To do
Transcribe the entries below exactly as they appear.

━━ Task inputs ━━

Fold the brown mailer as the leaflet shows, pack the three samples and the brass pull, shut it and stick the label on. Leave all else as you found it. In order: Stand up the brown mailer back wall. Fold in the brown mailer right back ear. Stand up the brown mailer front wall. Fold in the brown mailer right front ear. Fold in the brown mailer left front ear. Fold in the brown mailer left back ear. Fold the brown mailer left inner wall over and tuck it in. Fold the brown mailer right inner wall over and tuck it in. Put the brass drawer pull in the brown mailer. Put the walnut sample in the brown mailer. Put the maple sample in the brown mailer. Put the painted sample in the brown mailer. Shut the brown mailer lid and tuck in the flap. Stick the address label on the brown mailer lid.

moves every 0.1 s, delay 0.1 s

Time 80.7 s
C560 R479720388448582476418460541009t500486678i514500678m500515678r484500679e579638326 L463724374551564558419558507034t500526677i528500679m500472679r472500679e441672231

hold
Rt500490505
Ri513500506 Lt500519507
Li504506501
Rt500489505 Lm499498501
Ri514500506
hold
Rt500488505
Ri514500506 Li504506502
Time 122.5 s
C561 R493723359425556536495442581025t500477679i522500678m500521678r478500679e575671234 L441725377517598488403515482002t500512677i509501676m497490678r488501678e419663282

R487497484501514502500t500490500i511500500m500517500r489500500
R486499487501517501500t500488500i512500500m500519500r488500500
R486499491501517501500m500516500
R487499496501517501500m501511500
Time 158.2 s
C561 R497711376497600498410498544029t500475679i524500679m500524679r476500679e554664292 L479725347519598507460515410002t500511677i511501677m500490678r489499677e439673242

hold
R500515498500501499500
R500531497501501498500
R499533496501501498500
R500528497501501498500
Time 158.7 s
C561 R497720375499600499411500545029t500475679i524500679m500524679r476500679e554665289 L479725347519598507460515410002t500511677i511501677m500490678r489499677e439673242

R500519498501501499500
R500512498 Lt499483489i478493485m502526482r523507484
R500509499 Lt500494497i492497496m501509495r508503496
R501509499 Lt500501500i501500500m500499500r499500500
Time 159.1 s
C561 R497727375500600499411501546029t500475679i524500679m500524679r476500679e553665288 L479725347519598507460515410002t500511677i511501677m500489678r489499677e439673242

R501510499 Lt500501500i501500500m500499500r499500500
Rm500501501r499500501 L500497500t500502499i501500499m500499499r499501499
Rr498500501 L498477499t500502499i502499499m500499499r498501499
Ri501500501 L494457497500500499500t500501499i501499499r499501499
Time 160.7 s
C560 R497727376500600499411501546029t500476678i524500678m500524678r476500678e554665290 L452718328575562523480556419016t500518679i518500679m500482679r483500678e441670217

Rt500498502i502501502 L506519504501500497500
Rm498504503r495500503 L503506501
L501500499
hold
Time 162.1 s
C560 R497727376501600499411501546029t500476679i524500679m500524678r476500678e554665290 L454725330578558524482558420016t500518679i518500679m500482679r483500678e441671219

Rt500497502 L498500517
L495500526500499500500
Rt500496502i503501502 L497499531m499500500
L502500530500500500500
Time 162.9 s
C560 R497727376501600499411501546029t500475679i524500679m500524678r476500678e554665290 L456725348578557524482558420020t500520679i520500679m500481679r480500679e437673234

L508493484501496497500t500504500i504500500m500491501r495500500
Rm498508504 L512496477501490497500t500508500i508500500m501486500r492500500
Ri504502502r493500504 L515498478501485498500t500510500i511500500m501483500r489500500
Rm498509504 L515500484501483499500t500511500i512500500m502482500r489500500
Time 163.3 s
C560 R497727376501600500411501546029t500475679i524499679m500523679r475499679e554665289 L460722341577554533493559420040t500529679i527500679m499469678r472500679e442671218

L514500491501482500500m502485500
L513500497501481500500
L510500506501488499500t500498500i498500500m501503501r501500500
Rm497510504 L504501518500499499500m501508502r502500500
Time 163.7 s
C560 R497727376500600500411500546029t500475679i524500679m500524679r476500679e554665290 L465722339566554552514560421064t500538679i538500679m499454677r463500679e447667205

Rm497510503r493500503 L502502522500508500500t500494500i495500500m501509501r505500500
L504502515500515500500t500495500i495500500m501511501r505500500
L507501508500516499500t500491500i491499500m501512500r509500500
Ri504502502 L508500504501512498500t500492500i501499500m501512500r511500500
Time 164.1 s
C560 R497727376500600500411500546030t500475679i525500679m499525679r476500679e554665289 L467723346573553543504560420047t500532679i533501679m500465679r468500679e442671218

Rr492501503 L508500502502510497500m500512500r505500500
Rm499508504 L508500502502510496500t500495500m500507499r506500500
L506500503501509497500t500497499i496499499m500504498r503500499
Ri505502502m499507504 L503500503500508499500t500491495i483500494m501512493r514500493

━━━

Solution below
Fold the brown mailer as the leaflet shows, pack the three samples and the brass pull, shut it and stick the label on. Leave all else as you found it. In order: Stand up the brown mailer back wall. Fold in the brown mailer right back ear. Stand up the brown mailer front wall. Fold in the brown mailer right front ear. Fold in the brown mailer left front ear. Fold in the brown mailer left back ear. Fold the brown mailer left inner wall over and tuck it in. Fold the brown mailer right inner wall over and tuck it in. Put the brass drawer pull in the brown mailer. Put the walnut sample in the brown mailer. Put the maple sample in the brown mailer. Put the painted sample in the brown mailer. Shut the brown mailer lid and tuck in the flap. Stick the address label on the brown mailer lid.

moves every 0.1 s, delay 0.1 s

Time 80.7 s
C560 R479720388448582476418460541009t500486678i514500678m500515678r484500679e579638326 L463724374551564558419558507034t500526677i528500679m500472679r472500679e441672231

hold
Rt500490505
Ri513500506 Lt500519507
Li504506501
Rt500489505 Lm499498501
Ri514500506
hold
Rt500488505
Ri514500506 Li504506502
Time 122.5 s
C561 R493723359425556536495442581025t500477679i522500678m500521678r478500679e575671234 L441725377517598488403515482002t500512677i509501676m497490678r488501678e419663282

R487497484501514502500t500490500i511500500m500517500r489500500
R486499487501517501500t500488500i512500500m500519500r488500500
R486499491501517501500m500516500
R487499496501517501500m501511500
Time 158.2 s
C561 R497711376497600498410498544029t500475679i524500679m500524679r476500679e554664292 L479725347519598507460515410002t500511677i511501677m500490678r489499677e439673242

hold
R500515498500501499500
R500531497501501498500
R499533496501501498500
R500528497501501498500
Time 158.7 s
C561 R497720375499600499411500545029t500475679i524500679m500524679r476500679e554665289 L479725347519598507460515410002t500511677i511501677m500490678r489499677e439673242

R500519498501501499500
R500512498 Lt499483489i478493485m502526482r523507484
R500509499 Lt500494497i492497496m501509495r508503496
R501509499 Lt500501500i501500500m500499500r499500500
Time 159.1 s
C561 R497727375500600499411501546029t500475679i524500679m500524679r476500679e553665288 L479725347519598507460515410002t500511677i511501677m500489678r489499677e439673242

R501510499 Lt500501500i501500500m500499500r499500500
Rm500501501r499500501 L500497500t500502499i501500499m500499499r499501499
Rr498500501 L498477499t500502499i502499499m500499499r498501499
Ri501500501 L494457497500500499500t500501499i501499499r499501499
Time 160.7 s
C560 R497727376500600499411501546029t500476678i524500678m500524678r476500678e554665290 L452718328575562523480556419016t500518679i518500679m500482679r483500678e441670217

Rt500498502i502501502 L506519504501500497500
Rm498504503r495500503 L503506501
L501500499
hold
Time 162.1 s
C560 R497727376501600499411501546029t500476679i524500679m500524678r476500678e554665290 L454725330578558524482558420016t500518679i518500679m500482679r483500678e441671219

Rt500497502 L498500517
L495500526500499500500
Rt500496502i503501502 L497499531m499500500
L502500530500500500500
Time 162.9 s
C560 R497727376501600499411501546029t500475679i524500679m500524678r476500678e554665290 L456725348578557524482558420020t500520679i520500679m500481679r480500679e437673234

L508493484501496497500t500504500i504500500m500491501r495500500
Rm498508504 L512496477501490497500t500508500i508500500m501486500r492500500
Ri504502502r493500504 L515498478501485498500t500510500i511500500m501483500r489500500
Rm498509504 L515500484501483499500t500511500i512500500m502482500r489500500
Time 163.3 s
C560 R497727376501600500411501546029t500475679i524499679m500523679r475499679e554665289 L460722341577554533493559420040t500529679i527500679m499469678r472500679e442671218

L514500491501482500500m502485500
L513500497501481500500
L510500506501488499500t500498500i498500500m501503501r501500500
Rm497510504 L504501518500499499500m501508502r502500500
Time 163.7 s
C560 R497727376500600500411500546029t500475679i524500679m500524679r476500679e554665290 L465722339566554552514560421064t500538679i538500679m499454677r463500679e447667205

Rm497510503r493500503 L502502522500508500500t500494500i495500500m501509501r505500500
L504502515500515500500t500495500i495500500m501511501r505500500
L507501508500516499500t500491500i491499500m501512500r509500500
Ri504502502 L508500504501512498500t500492500i501499500m501512500r511500500
Time 164.1 s
C560 R497727376500600500411500546030t500475679i525500679m499525679r476500679e554665289 L467723346573553543504560420047t500532679i533501679m500465679r468500679e442671218

Rr492501503 L508500502502510497500m500512500r505500500
Rm499508504 L508500502502510496500t500495500m500507499r506500500
L506500503501509497500t500497499i496499499m500504498r503500499
Ri505502502m499507504 L503500503500508499500t500491495i483500494m501512493r514500493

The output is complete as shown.